Worth pointing out: I thought it was just the SIMD that made it fast when I firs...

glangdale · on April 2, 2020

This is a good explanation of why it's fast.

An interesting point with the design of simdjson loses its branchlessness in "stage 2". I originally had a bunch of very elaborate plans to try to stay branchless far further into the parsing process. It proved just too hard to make it work. There were some promising things that ultra-modern Intel chips - meaning Icelake - and future iterations of ARM (SVE/SVE2) - are adding to their SIMD abilities, so it might be worth revisiting this in a few years (there aren't too many Icelake boxes out there and SVE barely exists).

jkeiser · on April 2, 2020

Yep. Most of stage 2's branchiness essentially comes from "is the next thing an array? object? string? number? Handle it differently if so."

Making it so you can handle all the brackets at once, all the strings at once, all the numbers at once, would make a big difference, and we're thinking about that. Another thing that could help is making the if statement more predictable using type information from the user. get<int>() could mean "I expect this next thing to be an integer, so parse it that way and just yell if it's not, please."

It's difficult. But it's why I'm still so fascinated! Solving JSON thoroughly and completely will give us a lot of information on how to quickly parse XML, YAML, and other file formats.

We've clearly been collectively doing parsing wrong (including me) if there's this much of a gap. It's exciting to see something innovative and new in this domain and even being able to contribute to it :) @lemire deserves a ton of credit for making an actual project out of his work and promoting it; I likely wouldn't have heard of it otherwise.

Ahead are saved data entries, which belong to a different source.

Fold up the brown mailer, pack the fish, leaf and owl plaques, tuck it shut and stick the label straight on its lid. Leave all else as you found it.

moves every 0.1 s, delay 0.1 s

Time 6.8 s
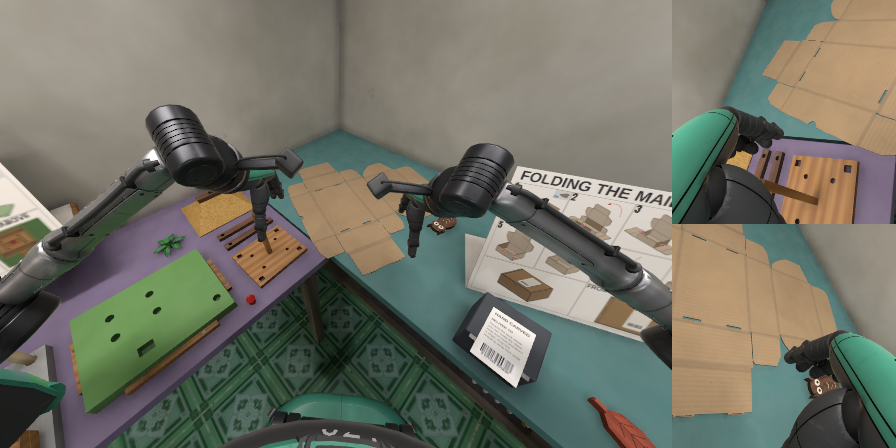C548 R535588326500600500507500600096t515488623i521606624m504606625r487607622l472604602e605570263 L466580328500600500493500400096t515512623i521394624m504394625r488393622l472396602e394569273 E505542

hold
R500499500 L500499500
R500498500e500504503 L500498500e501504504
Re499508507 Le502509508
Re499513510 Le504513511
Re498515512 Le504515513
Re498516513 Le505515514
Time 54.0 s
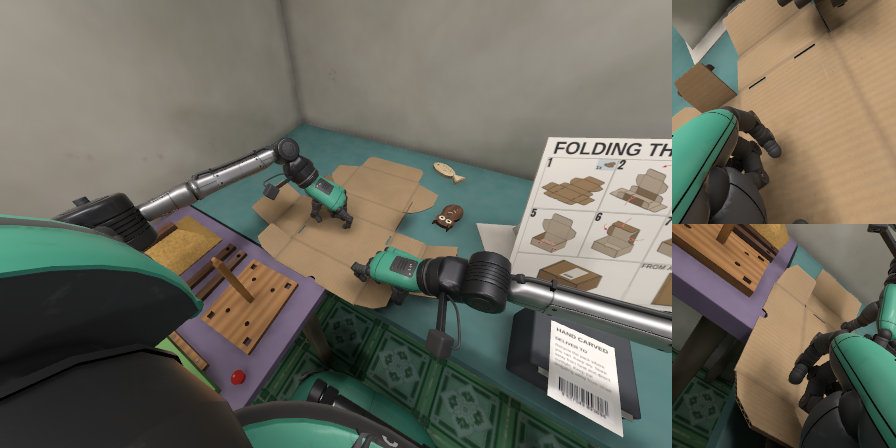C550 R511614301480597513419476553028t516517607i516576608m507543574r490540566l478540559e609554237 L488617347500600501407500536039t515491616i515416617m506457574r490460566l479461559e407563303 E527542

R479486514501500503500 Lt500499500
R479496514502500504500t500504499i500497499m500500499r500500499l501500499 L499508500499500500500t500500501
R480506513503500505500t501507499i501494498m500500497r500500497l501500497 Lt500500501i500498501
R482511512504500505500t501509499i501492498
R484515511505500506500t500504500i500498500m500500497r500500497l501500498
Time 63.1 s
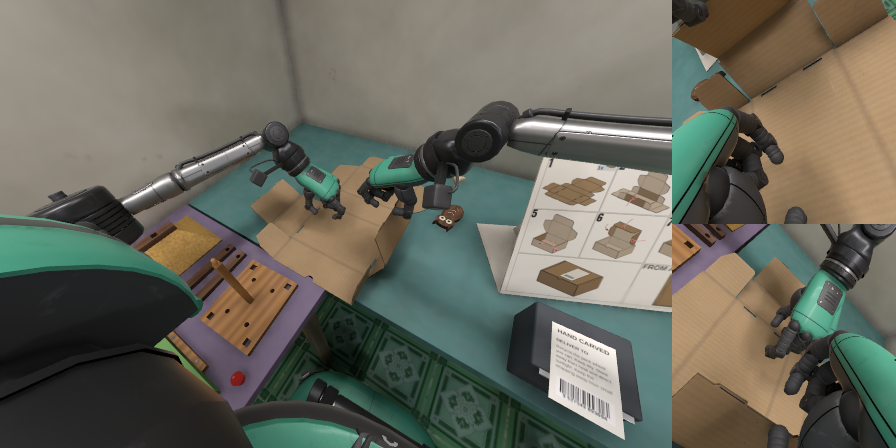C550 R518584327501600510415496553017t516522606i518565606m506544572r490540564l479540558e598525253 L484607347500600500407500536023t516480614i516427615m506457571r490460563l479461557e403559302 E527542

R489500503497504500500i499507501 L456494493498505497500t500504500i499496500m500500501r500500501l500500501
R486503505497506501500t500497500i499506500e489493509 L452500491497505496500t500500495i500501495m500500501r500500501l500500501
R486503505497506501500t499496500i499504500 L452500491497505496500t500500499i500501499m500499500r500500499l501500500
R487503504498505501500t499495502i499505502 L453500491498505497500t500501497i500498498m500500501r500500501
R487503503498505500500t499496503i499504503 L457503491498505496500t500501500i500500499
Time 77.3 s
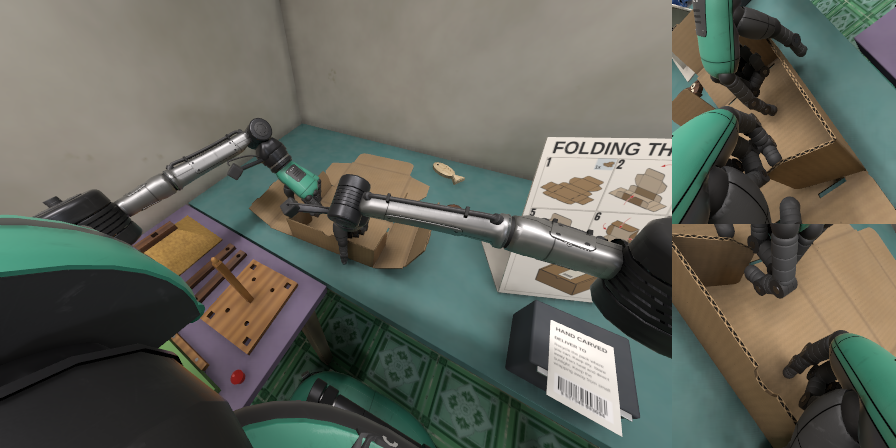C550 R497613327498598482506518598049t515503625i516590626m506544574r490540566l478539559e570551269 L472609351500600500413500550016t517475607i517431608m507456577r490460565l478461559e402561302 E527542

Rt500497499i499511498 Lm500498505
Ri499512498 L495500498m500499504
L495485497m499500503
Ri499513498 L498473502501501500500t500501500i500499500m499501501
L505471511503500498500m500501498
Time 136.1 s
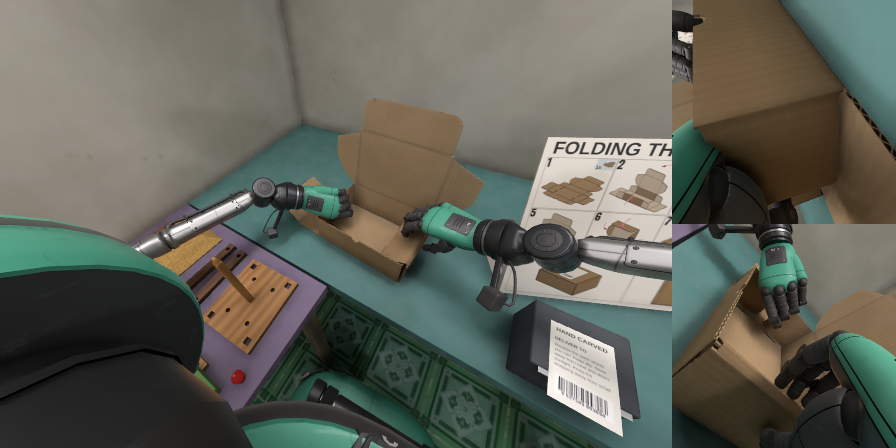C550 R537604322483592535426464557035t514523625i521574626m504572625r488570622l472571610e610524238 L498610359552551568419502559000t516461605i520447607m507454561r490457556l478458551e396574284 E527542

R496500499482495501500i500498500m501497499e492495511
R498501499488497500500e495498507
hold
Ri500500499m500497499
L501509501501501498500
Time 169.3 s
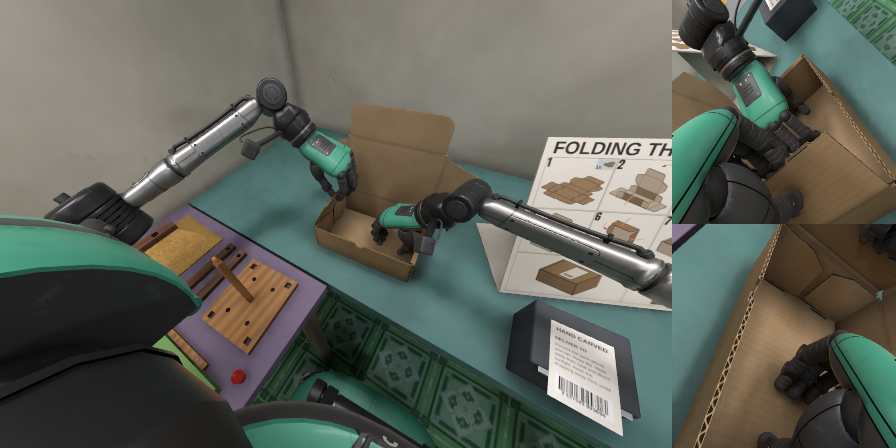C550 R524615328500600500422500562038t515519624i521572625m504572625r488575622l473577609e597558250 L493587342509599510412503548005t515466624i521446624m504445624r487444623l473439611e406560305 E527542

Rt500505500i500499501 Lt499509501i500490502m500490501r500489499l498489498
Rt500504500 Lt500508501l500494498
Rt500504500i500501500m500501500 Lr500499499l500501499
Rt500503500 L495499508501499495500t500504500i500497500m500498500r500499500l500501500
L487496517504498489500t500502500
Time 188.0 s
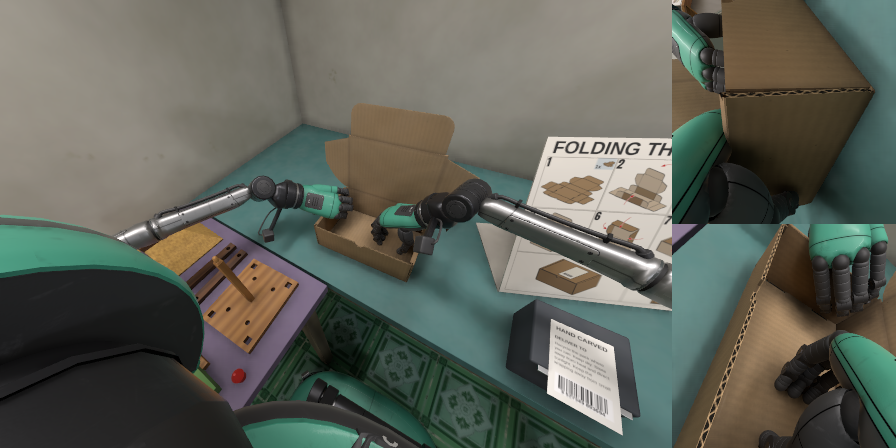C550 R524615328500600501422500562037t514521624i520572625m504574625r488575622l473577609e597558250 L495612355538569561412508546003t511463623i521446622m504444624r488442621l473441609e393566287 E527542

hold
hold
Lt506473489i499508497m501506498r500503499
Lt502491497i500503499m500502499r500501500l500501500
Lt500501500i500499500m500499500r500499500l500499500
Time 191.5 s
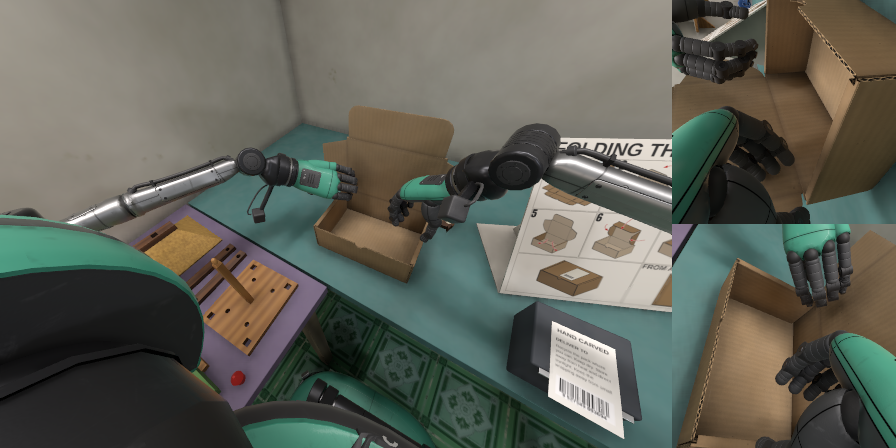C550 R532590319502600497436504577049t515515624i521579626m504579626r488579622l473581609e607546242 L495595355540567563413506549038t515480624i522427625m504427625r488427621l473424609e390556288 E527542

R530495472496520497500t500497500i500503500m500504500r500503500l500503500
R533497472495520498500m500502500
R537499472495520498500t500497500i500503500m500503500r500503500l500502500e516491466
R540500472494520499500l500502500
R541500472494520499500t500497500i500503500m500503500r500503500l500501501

glangdale · on April 2, 2020

That's right. There's a problem which I referred to as the toothpaste problem - you can squeeze the needed branchiness around but you can't make it go away entirely (at least, I couldn't).

There used to be 4 stages (stage 1 was the marks, stage 2 was bits-to-indexes, stage 3 was the tape construction and stage 4 was the 'clean everything up and do all the hard stuff'). It's possible - though awkward - to do tape construction branchlessly, but the gyrations required were expensive and weird and it just delayed the reckoning.

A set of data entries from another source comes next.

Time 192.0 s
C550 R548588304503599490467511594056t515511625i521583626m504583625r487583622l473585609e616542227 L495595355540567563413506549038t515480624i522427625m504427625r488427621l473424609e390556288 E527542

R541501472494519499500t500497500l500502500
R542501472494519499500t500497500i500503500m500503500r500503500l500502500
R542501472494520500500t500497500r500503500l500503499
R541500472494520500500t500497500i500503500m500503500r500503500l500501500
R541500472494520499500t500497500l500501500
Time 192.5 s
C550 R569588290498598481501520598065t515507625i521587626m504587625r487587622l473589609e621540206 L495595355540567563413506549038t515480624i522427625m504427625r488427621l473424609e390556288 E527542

I built a prototype of the 'gather all the X at once and handle it in one go' and the logic to gather that stuff was more expensive than just handling everything.

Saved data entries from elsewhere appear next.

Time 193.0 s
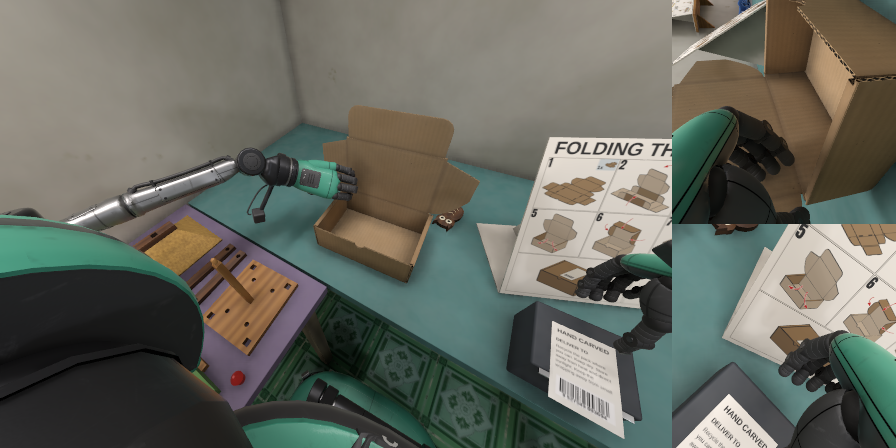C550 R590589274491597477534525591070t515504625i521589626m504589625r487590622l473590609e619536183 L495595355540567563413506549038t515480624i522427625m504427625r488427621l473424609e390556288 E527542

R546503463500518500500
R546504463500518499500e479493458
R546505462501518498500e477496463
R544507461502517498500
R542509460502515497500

In my wacky world of branch free coding (which I've been doing a while) there are worse things than missing a branch. The idea that you can accumulate an array branchlessly (i.e. always put the thing you have in a location somewhere and bump a pointer when you need to) seems pretty cool, but branch miss is not the only hazard. This technique of branchlessly writing a log is a anti-pattern I've tried over and over again and a stream of unpredictable writes is just as big a pain as a bunch of unpredictable branches - it causes the pipeline to come to a screaming halt. If you can get it going somehow (new SIMD tricks? better algorithm?) I'd be impressed.

Get my email from Daniel or hit me up in Twitter DMs if you want to discuss further.

glangdale · on April 2, 2020

... and yes, agreed that Daniel has done a great job making this into a real thing. This would have stayed a bunch of code sketches if I had been the only one working on it. In terms of quality, the project now is well on the way to being commercial quality code rather than the research prototype that I did. I understand I have you to thank for that as well!